Corcovado grew and became a big project. Now you are working on Corcovado 2. Can you tell us what Corcovado 2 is all about?

This second year is a social project, and it is threefold. It is social because I've moved down the road and taking my huts with me to a place where I can have between six and ten people with me, we can share in this natural and simple experience together. It is social because I share on the internet, both in my YouTube-videos and because of the podcast „Around the open fire“, where I am doing a call-in show where I am listening to viewers and voices from around the world and ask them to share their stories. Thirdly it is a social experiment because we are trying to build pathways between creative naturebases, all around the world. It is about allotments, where people like Jacks Patch are experimenting with diversity and seeds, growing things like purple sweetcorn and white carrots, the diversity in seeds that we've lost through agriculture or industry. It is also about coffeeshops, as public meeting places, it is about huts in the middle of nowhere, and these big hubs like my cottage down in Sussex.

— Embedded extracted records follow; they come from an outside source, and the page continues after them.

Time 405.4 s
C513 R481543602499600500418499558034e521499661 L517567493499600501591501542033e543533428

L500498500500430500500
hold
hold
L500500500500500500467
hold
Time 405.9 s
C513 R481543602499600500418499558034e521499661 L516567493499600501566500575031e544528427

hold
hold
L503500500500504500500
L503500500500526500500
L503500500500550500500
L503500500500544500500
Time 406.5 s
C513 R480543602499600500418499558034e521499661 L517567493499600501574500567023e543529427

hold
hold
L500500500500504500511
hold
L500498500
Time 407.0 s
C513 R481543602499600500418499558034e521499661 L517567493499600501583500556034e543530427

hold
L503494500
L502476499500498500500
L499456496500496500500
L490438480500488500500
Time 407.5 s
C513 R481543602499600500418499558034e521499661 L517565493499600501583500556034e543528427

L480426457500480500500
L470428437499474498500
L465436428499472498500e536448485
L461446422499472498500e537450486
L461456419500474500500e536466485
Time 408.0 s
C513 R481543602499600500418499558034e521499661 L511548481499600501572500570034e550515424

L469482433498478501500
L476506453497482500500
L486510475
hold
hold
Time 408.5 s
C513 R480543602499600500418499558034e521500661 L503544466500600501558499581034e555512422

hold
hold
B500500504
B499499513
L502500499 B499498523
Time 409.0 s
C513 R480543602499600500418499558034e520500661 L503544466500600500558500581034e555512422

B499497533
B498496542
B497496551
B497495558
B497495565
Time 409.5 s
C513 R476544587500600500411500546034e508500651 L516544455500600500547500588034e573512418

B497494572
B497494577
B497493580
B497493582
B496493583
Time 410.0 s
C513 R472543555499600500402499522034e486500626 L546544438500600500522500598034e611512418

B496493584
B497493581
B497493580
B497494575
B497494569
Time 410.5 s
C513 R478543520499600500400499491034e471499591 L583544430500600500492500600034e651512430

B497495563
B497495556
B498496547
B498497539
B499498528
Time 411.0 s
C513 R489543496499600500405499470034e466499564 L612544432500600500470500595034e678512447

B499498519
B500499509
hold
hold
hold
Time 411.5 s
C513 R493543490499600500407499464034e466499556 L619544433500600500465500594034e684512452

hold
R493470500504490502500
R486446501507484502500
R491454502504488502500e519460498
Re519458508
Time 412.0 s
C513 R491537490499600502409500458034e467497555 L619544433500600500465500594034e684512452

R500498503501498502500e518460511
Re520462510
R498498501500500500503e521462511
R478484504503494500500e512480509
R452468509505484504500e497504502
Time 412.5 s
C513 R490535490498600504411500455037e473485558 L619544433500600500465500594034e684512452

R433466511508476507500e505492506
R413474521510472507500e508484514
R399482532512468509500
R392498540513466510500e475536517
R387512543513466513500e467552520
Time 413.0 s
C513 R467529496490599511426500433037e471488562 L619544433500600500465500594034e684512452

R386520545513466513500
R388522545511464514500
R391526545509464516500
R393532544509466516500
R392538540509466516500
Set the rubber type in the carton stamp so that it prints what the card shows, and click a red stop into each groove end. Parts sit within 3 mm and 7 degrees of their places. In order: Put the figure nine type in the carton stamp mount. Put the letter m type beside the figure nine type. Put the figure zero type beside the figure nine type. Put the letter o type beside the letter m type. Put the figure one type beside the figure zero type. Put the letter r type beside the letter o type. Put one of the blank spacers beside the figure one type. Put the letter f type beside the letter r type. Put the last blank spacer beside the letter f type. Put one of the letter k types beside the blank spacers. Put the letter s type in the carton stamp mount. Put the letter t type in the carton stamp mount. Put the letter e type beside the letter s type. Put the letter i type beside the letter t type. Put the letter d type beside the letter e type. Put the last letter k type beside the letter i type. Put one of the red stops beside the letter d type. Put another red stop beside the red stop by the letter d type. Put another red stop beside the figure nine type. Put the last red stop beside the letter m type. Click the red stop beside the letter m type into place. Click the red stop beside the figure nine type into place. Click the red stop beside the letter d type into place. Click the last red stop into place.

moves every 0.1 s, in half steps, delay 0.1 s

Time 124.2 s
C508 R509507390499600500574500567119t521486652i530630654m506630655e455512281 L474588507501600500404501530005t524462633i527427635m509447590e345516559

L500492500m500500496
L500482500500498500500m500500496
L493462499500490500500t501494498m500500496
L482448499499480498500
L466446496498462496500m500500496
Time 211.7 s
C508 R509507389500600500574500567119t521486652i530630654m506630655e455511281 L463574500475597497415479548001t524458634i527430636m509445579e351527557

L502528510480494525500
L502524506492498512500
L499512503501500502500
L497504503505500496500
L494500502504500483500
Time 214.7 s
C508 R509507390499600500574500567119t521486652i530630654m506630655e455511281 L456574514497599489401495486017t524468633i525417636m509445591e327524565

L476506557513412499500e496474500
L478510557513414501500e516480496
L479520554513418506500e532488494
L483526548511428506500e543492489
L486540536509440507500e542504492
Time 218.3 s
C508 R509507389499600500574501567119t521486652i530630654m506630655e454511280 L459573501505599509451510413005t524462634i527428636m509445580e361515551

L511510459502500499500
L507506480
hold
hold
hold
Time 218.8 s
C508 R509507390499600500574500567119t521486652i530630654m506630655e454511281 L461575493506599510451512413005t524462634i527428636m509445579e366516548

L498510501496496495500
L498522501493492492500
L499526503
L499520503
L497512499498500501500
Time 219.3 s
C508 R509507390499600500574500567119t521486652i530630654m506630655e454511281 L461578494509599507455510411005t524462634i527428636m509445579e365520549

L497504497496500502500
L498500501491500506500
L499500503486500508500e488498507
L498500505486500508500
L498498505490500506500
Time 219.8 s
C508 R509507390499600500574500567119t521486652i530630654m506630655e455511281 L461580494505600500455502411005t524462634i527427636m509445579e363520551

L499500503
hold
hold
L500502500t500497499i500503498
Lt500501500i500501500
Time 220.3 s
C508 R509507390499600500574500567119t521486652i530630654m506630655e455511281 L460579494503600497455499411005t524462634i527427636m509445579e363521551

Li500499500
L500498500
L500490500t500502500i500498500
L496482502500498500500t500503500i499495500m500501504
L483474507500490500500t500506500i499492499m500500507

Into the wild, experiencing the wonders of nature.

What conclusions have you drawn from your time at Corcovado and how it impacted your world view?

I think essentially I went from being somebody that never had any time, to being somebody that had all the time in the world. Instead of me pushing myself onto the world and trying to cramp more and more in, I am just going to try and tiptoe around and enjoy the space and what naturally arises. I think it has just completely changed my day to day experience of life, I am willing to follow the adventure, wherever it goes. I am probably having a richer experience than ever in my life. Corcovado has slowed me down, it has made me love silence and being, and it knocked me off my egotistic pedestal a bit, of thinking that my plan is the better plan. Martin Heidegger said: „Man is not the lord of beings, but the shepherd of being.“ I think through the tools that we create, the conversations that we have and the sort of collective intelligence that we create, humans are designed to be the shepherds of being. And Corcovado gives me the space to enjoy that purpose.